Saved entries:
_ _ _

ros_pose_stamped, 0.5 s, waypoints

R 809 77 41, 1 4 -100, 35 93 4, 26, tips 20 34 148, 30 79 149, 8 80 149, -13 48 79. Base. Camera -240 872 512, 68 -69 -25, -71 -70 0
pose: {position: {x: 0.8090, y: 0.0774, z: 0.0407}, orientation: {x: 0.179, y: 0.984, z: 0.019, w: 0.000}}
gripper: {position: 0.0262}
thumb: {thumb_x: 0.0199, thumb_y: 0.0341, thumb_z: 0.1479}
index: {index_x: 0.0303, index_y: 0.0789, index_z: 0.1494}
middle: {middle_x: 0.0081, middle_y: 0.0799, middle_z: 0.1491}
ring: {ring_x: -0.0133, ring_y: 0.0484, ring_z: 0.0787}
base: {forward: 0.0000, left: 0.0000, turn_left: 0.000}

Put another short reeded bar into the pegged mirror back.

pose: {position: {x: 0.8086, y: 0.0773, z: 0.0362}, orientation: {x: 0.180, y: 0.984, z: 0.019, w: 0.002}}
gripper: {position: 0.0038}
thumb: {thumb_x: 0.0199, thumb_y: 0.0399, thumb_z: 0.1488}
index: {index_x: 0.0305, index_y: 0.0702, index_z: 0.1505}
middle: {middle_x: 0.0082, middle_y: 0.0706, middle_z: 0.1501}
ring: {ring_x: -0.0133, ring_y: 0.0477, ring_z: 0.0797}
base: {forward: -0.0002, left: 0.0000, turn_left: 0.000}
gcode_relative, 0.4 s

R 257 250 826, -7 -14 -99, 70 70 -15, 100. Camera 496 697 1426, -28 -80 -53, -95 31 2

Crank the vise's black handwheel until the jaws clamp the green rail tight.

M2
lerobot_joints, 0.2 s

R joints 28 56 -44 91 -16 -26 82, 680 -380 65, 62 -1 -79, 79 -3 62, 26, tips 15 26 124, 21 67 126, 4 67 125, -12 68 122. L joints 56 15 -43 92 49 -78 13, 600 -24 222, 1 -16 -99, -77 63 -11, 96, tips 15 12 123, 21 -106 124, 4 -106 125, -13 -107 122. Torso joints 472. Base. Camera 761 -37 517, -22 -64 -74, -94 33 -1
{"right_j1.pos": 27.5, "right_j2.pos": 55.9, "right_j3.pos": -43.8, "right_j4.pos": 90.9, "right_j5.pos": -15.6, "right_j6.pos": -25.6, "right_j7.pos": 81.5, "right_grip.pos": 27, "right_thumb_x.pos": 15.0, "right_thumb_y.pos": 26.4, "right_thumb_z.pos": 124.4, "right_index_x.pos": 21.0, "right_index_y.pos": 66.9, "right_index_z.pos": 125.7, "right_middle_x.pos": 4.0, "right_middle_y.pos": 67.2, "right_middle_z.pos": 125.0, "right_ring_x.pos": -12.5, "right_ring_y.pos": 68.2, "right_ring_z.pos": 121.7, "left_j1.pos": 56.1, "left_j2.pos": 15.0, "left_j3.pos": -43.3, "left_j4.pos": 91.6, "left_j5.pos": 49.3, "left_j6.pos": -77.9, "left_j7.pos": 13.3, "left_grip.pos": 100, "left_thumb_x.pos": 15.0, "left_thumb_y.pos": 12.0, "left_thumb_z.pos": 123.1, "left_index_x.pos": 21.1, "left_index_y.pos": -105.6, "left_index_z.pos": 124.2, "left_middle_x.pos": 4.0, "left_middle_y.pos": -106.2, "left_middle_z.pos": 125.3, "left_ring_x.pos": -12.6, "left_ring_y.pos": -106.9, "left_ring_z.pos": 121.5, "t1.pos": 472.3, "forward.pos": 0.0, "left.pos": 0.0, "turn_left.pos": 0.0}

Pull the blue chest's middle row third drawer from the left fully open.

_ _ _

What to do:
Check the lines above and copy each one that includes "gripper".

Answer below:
gripper: {position: 0.0262}
gripper: {position: 0.0038}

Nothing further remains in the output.